I had thoughts, I really did. A
useful laundry list of wonderful tips for making your prose shine and
your plots glitter.
But – maybe another time.
I can’t help noticing that it is
not merely Good Friday, but Good Friday in the Age of Plague. A lot of
people are feeling isolated or scared. The wheels of history are
grinding and they don’t care too much who they overrun.
I’m not fearful for myself or my
family. We’re comfortably isolated in the country. The weather is
wonderful. We have a big garden and our village community is actually
more active and friendly than it ever has been before. Likewise, my
brother and sister, my mother, their families, my in-laws – they’re all
fine. They’re OK.
But one of the things that
fiction achieves is to take us to the edge of inversions and new
recognitions. Fiction takes you to a place where you realise something
quite unexpected – or impossible – is also true. In Pride and
Prejudice, we know for sure that Lizzie doesn’t love Darcy. She
makes it clear. She turns down his proposal with force and asperity.
Lizzie does not love Darcy.
FACT.
But – boom – fiction does its
thing, it turns its wheels, and we realise she loves him with all her
heart, and all her soul, and all her mind. The Lizzie/Darcy love is as
complete and perfect as any we could imagine.
FACT.
Fiction isn’t so crass as to say
the first view of things was false. More like, it was incomplete. The
old binary view of truth buckles a bit at the hands of good writing.

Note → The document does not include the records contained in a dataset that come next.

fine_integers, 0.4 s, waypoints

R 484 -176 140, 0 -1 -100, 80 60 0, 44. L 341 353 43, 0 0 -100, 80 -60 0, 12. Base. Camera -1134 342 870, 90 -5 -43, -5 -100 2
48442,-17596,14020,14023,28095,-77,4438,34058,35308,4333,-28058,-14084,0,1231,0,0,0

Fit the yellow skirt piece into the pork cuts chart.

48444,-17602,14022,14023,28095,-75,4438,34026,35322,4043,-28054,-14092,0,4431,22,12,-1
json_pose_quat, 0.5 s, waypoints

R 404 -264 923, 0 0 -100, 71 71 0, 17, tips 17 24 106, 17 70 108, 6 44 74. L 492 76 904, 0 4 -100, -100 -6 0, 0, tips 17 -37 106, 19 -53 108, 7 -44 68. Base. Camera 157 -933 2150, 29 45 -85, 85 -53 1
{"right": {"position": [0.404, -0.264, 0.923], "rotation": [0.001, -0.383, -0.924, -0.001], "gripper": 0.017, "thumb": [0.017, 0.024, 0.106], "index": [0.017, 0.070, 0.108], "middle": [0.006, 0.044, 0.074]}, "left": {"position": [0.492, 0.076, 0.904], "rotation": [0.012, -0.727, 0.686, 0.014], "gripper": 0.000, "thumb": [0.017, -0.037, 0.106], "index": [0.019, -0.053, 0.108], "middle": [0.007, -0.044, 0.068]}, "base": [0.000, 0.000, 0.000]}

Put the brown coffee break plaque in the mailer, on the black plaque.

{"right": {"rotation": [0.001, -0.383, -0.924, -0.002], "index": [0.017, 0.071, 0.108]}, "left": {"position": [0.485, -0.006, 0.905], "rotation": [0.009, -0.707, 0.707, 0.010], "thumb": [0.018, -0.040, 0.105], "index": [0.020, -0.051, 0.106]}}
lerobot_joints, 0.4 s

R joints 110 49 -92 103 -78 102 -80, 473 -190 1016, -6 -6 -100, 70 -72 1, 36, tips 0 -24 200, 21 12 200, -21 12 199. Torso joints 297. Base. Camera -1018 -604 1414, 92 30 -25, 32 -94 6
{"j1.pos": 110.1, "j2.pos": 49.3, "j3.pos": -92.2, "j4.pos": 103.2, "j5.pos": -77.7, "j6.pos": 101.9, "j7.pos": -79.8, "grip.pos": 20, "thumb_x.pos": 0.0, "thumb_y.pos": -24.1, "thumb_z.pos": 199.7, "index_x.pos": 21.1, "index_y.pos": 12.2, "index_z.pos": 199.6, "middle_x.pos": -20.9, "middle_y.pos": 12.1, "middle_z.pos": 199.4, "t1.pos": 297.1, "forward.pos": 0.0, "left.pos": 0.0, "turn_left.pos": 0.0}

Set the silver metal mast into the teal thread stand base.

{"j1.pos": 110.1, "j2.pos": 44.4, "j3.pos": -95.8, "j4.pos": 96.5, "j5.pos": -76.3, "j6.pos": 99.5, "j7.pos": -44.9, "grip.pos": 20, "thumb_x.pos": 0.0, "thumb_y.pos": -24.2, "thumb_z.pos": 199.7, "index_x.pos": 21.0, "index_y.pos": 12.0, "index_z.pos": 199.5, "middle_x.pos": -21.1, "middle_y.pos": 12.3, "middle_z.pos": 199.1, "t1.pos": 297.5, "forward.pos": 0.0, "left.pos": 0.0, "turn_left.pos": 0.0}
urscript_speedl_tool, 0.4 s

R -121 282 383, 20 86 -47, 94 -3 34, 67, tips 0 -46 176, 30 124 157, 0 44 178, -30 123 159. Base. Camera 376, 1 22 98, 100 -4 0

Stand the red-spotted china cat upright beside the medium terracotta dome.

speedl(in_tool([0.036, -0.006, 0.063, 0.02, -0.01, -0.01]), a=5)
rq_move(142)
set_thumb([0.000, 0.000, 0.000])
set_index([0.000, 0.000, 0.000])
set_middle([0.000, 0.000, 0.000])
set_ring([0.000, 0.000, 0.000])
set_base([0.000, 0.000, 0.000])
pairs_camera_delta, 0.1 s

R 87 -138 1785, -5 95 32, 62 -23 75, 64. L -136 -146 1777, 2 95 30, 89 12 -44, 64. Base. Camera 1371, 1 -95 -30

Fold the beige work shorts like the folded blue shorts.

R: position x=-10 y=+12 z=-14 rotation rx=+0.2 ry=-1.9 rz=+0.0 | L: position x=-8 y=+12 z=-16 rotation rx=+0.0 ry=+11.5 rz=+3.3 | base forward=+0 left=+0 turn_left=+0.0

And those inversions and completions are an essential part of fiction.
But reality is pulling the same
trick right now. We’re a celebrity obsessed culture, right? Any teenage
YouTube vlogger can sell some weirdly huge mountain of books just
because they know about (I don’t know) eyebrow threading or vegan
yogurt.
FACT.
But cometh the plague, cometh
the inversion. It turns out we have no interest in these posing
celebrities. (Billionaire David Geffen putting pics of his yacht on
Instagram as he outlines his isolation strategy. The moron.)
We have an interest and respect
for the people who work in healthcare, without acclaim and often enough
without much cash either. We turn out in our city streets to clap and
cheer and bang saucepans and say, these are our heroes. Not just today,
but forever. We have loved you always and have only known to say it
now.
FACT.
And we’re the same. We’ve had a
couple of emails from healthcare workers who have told us that they’d
love to become JW members but can’t afford the fee.
In more normal times, we’d act
like commercially responsible businesspeople. Ones with budgets and
targets and marketing plans.
But you know what? Stuff that.
Our budgets are already shredded and our marketing plans are in the
bin.
So here goes:
If you
are a healthcare worker, then tell us – and we’ll give you 75% off your
JW membership.
We don’t care if you’re a
trainee nurse, a top consultant, or a citizen volunteer. If you’re
supporting the health service at this time of crisis, just tell us. All
we need is a picture of some form of ID that shows you are what you say
you are, and we’ll tell you how to get your 75% discount.
This isn’t a clever marketing
strategy, so there are no strings attached. No ulterior purpose. Just –
the world doesn’t really need more writing mentors at the moment, but
it sure as hell needs more nurses. This is our version of standing
outside our homes and clapping.
(I should probably also say
that we won’t see your email before Tuesday at the earliest and we’ll
have a huge backlog of emails to get through at that point. So if you
do want to take us up on this offer, please bear with us. We’ll be with
you as fast as we can.)
That’s it from me – or almost.
When I write these emails, I
often discover something I hadn’t realised at the start. And that thing
about fiction inverting an apparent reality to reveal a true one
underneath – the Lizzie/Darcy love story, for example – I wonder if
that is true of all great fiction? Or all fiction? I wonder if it’s
true of mine.
Just now, I don’t know, but it’s
a damn interesting thought. Let’s bundle over to Townhouse and have a
chat about that.
Again, if you’re a healthcare
hero, let us know. We’d like to reward you.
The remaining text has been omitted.